Although the future appears to be here, it is also not guaranteed. Agents might not evolve as much as the optimists expect. The startups building in this new way might struggle when their codebases actually grow. The cost of AI tooling may be a barrier to the most ambitious expectations.
There is no obvious answer: enterprise software companies in 2026 might actually be facing a hard technical strategy choice they will regret getting wrong.
The Conservative Option
The easier option is to follow this trend one step at a time, assuming that while AI coding is here to stay, the shape of the SDLC will not change. We will still require humans to oversee all code going to production for complex applications, much as we do now.
In that case, the path is indeed to optimize the code review process. We already have some tools to support reviews and are likely to have more. Team processes will be changed to focus on code reviews. Agent development will be constrained, maybe with WIP limits on code or open PRs, to balance the system.
The result in this situation will be positive, but likely not mind-blowing. While it should lead to a real increase in value delivery (more than we have now), it won’t change it by an order of magnitude. However, if you follow this path, you are leaving a big option open.
Let Agents Own the Code
A progressive view would involve removing humans from the review loop, allowing agents to drive code delivery. This is not a complete AI takeover. It’s pragmatic. Something like:
- An engineer drives a feature, prompting agents to implement it with the necessary constraints. The engineer has enough understanding to probe implementation and guide architecture, but doesn’t need to review every line.
- Teams can still test features end-to-end, ensuring behavior is as expected.
- Code is deployed to production without review, and quality is guaranteed through test automation, monitoring, and different types of automated verification (agentic or deterministic).
This is not far-fetched. However, if a company can implement it at scale, it would likely deliver value many times what it does today. But it requires substantial technical, people, and legal investment.
To be practical, your code needs to be modularized enough so that parts of it can fit in an agent’s context. Your test automation needs to be strong enough that it replaces human review. Your monitoring must be effective, and your response must be timely enough to address potential issues.
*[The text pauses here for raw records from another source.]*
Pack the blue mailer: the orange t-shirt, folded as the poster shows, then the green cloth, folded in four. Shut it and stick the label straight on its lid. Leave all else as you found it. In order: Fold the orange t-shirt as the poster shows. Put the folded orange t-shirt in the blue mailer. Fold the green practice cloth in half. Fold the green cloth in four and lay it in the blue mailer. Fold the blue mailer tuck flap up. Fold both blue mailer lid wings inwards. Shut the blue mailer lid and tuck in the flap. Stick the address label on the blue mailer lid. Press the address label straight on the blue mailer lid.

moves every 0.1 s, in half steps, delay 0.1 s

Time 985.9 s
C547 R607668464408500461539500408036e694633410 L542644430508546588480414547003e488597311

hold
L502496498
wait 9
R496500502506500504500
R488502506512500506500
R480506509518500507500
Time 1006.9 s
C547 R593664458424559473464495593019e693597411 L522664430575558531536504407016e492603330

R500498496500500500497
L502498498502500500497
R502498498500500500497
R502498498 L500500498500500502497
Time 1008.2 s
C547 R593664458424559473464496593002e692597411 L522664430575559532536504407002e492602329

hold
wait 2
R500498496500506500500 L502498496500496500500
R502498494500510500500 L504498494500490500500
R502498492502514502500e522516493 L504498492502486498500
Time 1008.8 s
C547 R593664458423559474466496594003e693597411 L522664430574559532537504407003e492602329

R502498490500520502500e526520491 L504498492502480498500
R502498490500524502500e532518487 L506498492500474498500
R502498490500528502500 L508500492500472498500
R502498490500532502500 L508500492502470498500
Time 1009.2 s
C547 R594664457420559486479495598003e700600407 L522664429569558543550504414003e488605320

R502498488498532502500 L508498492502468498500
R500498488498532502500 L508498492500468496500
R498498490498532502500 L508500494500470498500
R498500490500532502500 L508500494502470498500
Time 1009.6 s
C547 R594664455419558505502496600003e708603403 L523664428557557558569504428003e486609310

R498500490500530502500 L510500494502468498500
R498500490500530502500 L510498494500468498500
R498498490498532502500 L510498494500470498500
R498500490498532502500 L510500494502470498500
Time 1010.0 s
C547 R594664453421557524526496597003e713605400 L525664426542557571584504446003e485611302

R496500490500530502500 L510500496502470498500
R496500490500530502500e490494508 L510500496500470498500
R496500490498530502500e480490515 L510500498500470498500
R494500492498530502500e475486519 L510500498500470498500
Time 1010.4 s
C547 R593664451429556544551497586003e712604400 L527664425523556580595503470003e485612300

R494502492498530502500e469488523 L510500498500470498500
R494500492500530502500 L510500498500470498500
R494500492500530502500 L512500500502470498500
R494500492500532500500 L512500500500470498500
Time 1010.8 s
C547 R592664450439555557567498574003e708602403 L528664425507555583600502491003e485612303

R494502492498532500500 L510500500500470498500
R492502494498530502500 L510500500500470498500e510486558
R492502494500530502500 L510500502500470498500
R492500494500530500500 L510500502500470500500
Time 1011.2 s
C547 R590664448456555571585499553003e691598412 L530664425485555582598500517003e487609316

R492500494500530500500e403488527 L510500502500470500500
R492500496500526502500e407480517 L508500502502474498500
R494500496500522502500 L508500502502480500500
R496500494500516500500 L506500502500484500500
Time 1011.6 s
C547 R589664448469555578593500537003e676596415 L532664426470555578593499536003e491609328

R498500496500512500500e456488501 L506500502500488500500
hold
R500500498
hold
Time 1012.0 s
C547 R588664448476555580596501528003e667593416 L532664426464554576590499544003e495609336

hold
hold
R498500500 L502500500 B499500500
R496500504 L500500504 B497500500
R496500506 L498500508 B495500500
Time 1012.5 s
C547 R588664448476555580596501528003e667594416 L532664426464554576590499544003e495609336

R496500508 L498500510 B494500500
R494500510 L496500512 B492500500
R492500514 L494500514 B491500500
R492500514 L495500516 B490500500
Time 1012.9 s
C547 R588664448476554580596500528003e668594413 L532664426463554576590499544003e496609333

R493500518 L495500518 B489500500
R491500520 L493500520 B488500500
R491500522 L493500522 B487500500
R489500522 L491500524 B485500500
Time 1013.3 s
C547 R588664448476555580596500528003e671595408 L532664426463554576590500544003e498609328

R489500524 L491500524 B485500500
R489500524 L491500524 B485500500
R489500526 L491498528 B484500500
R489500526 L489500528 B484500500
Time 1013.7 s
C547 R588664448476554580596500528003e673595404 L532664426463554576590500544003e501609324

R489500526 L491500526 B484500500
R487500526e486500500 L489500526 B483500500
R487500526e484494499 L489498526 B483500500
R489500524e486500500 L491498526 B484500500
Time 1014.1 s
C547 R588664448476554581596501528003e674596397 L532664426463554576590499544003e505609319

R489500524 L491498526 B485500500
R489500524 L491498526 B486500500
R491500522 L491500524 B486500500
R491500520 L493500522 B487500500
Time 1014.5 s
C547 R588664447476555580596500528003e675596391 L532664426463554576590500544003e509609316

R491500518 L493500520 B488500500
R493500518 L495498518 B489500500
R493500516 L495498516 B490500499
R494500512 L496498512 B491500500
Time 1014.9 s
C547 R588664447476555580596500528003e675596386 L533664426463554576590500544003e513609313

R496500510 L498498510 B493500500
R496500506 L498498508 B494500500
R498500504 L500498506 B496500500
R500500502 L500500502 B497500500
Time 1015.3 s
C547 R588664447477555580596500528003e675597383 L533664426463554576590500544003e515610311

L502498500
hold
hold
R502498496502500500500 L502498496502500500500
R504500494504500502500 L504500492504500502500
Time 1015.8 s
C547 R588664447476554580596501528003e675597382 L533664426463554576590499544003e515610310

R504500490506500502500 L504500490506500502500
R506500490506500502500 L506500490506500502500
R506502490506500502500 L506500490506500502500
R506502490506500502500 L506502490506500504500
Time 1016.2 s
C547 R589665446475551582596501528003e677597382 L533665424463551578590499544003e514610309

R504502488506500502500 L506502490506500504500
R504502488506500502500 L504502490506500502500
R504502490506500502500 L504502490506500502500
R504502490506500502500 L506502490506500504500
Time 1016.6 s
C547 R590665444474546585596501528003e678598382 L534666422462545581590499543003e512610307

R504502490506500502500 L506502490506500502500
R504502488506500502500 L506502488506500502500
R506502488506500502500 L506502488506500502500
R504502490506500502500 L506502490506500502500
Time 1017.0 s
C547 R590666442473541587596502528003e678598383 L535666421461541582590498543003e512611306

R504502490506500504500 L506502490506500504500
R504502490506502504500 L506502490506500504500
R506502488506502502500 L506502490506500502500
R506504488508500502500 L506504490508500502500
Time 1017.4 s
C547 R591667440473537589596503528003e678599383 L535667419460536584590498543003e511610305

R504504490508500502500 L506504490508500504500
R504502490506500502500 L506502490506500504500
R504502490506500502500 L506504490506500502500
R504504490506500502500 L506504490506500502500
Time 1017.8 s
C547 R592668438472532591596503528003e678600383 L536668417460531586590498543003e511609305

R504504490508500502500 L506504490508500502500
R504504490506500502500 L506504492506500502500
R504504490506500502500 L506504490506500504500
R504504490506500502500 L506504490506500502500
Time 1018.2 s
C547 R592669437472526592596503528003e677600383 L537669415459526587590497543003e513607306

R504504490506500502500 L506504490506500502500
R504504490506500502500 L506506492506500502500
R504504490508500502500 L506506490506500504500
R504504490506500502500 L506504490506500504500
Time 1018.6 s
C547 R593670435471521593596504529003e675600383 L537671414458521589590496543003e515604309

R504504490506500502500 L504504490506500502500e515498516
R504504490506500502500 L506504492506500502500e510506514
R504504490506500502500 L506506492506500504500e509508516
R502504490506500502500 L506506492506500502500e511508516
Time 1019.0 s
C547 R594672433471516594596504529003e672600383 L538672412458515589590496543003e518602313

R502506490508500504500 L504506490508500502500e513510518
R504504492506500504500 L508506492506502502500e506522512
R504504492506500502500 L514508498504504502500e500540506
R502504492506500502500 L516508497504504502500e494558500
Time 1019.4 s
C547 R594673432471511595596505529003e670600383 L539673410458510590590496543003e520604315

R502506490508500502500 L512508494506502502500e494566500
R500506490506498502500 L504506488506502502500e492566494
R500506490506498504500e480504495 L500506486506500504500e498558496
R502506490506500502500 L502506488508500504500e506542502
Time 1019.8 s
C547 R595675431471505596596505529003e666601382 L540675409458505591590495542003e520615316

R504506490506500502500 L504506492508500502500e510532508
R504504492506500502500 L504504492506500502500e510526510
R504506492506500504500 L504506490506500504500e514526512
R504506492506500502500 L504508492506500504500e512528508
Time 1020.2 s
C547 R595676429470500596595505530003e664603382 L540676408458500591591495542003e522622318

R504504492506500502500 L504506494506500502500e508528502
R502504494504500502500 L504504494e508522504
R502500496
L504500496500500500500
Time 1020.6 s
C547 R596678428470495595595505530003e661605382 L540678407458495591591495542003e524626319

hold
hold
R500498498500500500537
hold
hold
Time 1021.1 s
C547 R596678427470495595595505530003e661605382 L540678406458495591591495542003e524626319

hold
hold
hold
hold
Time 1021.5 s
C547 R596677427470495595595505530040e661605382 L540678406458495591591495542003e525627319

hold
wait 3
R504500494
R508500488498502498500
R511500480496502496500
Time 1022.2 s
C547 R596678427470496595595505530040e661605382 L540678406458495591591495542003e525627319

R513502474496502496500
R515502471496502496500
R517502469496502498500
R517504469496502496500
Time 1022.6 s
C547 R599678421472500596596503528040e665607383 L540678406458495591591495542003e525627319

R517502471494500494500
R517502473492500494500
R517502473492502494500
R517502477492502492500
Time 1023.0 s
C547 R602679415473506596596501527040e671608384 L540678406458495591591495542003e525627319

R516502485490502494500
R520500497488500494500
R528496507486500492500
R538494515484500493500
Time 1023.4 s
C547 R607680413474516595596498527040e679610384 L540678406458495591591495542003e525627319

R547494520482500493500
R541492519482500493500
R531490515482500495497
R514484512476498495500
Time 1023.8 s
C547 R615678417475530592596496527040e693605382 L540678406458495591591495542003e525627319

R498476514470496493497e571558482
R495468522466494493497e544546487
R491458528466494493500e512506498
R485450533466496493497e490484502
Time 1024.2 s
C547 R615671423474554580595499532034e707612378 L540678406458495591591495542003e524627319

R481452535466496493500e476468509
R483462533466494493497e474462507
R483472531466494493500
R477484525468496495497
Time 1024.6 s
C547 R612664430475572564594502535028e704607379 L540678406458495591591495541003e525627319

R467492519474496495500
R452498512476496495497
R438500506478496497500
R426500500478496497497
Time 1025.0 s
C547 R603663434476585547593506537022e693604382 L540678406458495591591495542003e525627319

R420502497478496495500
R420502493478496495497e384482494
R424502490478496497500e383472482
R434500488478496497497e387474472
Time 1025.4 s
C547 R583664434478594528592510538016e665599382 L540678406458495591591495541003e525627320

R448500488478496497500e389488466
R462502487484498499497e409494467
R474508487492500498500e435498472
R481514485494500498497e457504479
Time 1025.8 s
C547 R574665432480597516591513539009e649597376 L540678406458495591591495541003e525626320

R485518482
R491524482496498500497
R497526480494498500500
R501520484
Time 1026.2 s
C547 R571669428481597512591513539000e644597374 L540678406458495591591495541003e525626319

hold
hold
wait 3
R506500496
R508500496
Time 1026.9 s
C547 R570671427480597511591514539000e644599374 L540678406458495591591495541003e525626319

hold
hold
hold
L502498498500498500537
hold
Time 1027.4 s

And the roles played by engineers will meaningfully change (together with how we hire, reward, and assess performance).
If you are an engineering leader, here are the questions I am asking myself:
- Are code reviews a permanent part of how we build software, or a constraint we can eventually remove?
- What would it take to remove code reviews from part of our technical stack?
- What kind of tooling would we need to make deployments much safer?
- Could we practically build the necessary tooling, given that coding is cheaper?
- How would our engineering roles need to change if code review was no longer the primary quality gate?
While challenging, a move toward agent-driven coding is certainly feasible over the medium to long term. More importantly, if you don’t do it but your competitor does, any technical moat your company has will likely disappear.
Choosing your path is not an easy decision. But it’s one that will matter.